In this session from Techonomy 2011 in Tuscon, Ariz., Jared Cohen, Director of Google Ideas, talks about how the video of Neda Soltan’s murder, captured on a mobile phone, changed American foreign policy in a matter of hours. Without empowerment technology, he says, the seriousness and immediacy of what was happening during the Iranian uprising in 2009 would likely have gone unnoticed by foreign leaders.
Cohen: The Green Revolution in Iran—the government rigged the election, the population stormed into the streets in the largest demonstration since the revolution in 1979. The government shut down SMS; they shut down the Internet, and remember that Bluetooth story that I told you? That was one of the only ways that young people were actually able to share as long as they were within certain proximity of one another—because remember, peer-to-peer, as long as you’re within certain distance, doesn’t have to go through the actual servers.
Now, how many of you recognize this video here, by show of hands? For those of you that don’t, there was a young girl during the Green Revolution named Neda Soltan who was brutally killed by the Basij forces. It was captured on video, uploaded to YouTube, and it essentially became a huge viral video that sparked a lot of commentary around the world. Now the reason I show this video is because I don’t know who took it; I don’t know if they were male, female, politically active or just walking by; I don’t know if they were rich or poor; I don’t know what ethnicity or religion they were. What I do know is they were standing close enough to this young girl being murdered and able to capture it on their phone, disseminate it using Bluetooth technology eventually to somebody who had access to an ISP that could actually get the content out of the country, and within two or three hours that video had not only been uploaded to YouTube, but that video was on the desk of some of the most powerful and least accessible people on the planet—presidents, prime ministers, heads of state.
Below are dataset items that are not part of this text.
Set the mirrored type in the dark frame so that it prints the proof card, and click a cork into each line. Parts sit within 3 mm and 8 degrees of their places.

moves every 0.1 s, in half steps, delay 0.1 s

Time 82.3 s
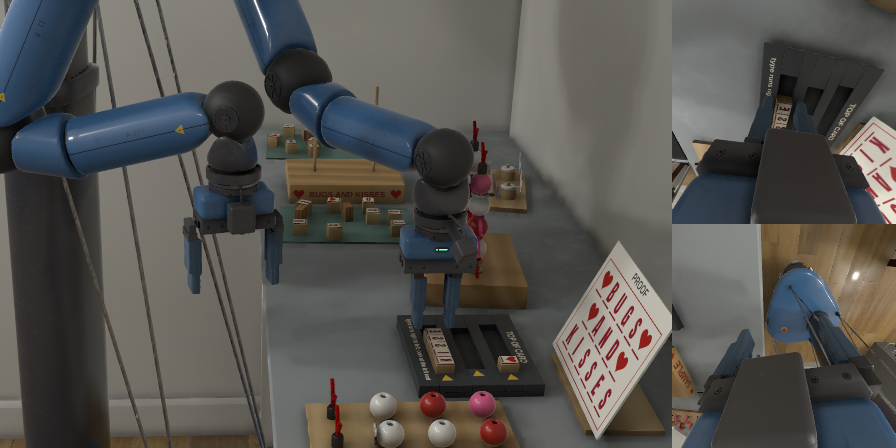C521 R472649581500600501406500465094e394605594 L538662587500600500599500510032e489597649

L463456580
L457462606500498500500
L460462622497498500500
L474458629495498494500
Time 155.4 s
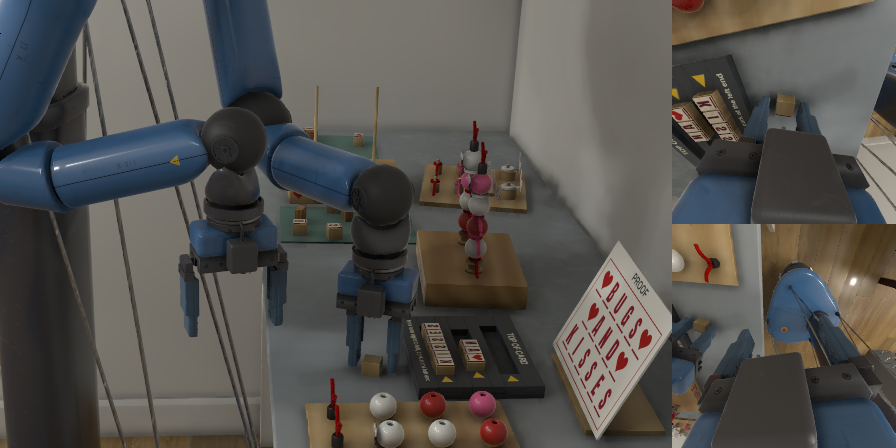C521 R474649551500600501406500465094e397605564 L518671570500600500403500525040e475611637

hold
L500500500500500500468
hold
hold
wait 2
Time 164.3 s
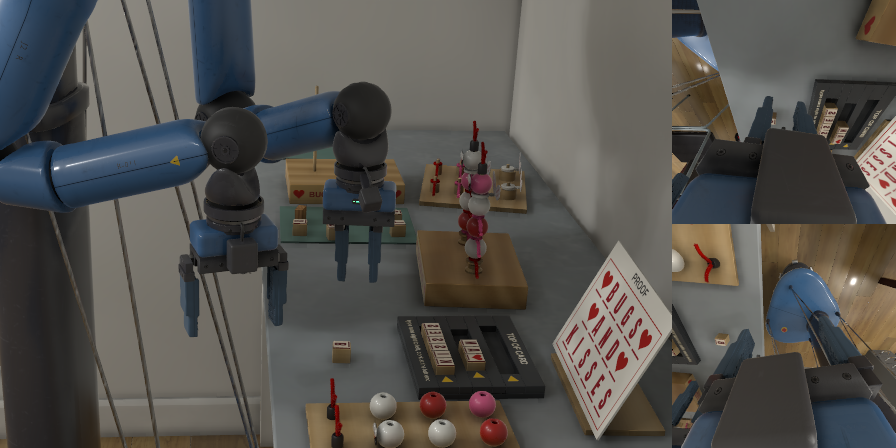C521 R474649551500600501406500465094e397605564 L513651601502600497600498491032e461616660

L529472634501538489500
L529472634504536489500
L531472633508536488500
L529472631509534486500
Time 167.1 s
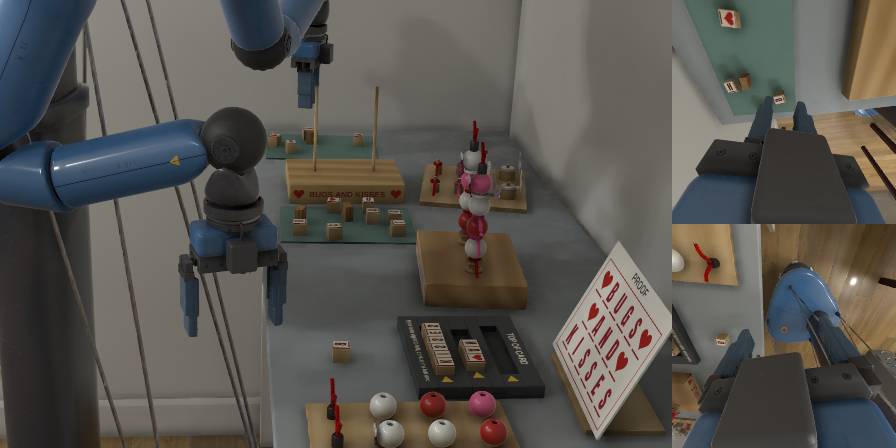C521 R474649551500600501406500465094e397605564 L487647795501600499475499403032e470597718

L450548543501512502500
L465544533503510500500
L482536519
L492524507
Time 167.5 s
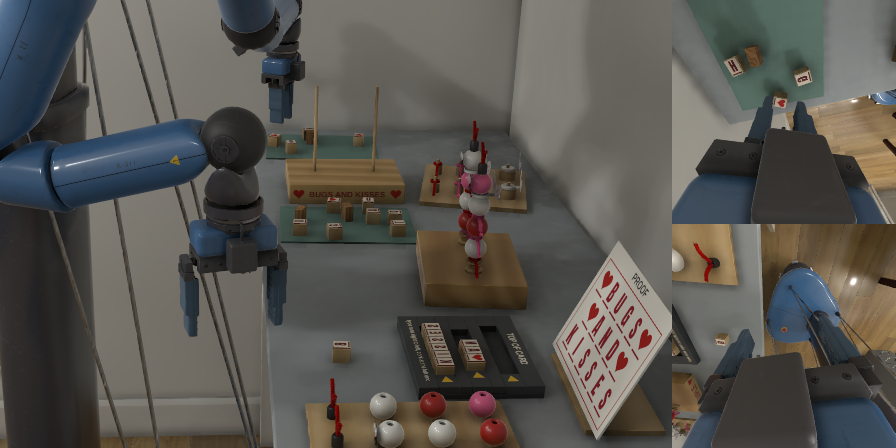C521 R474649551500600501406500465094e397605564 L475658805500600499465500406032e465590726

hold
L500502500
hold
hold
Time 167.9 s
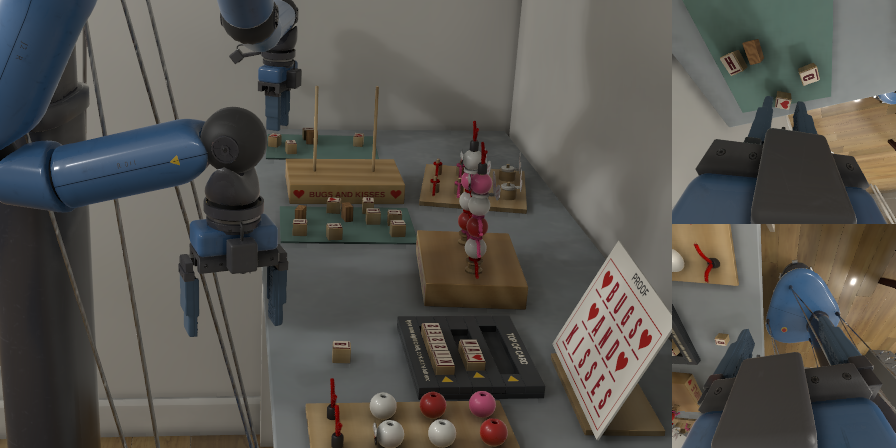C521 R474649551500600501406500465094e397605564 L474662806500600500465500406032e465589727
Now, prior to this President Obama said there would be no meddling in Iran; there was no commentary on Iran—the US was sort of staying out of this because there were peripheral conversations going on around the nuclear negotiations. But what this video did is it essentially through people power, and through what technology can do, allowed some anonymous person in Iran to get a virtual meeting with President Obama and force him to watch this video, such that when he did a press conference in the White House Press Room and was asked had he seem it, the video had spread so virally that he couldn’t credibly say he had not seen it, and he couldn’t credibly comment on the human rights situation in Iran. So some virtual person inside Iran, who happened to also be a real person, was able to fundamentally change the policy of the United Stated government in a matter of hours. Now take mobile devices out of the equation, take YouTube out of the equation, take technology out of the equation and ask yourself if someone standing five feet from Neda Soltan would have in a matter of hours been able to change American foreign policy. Probably not.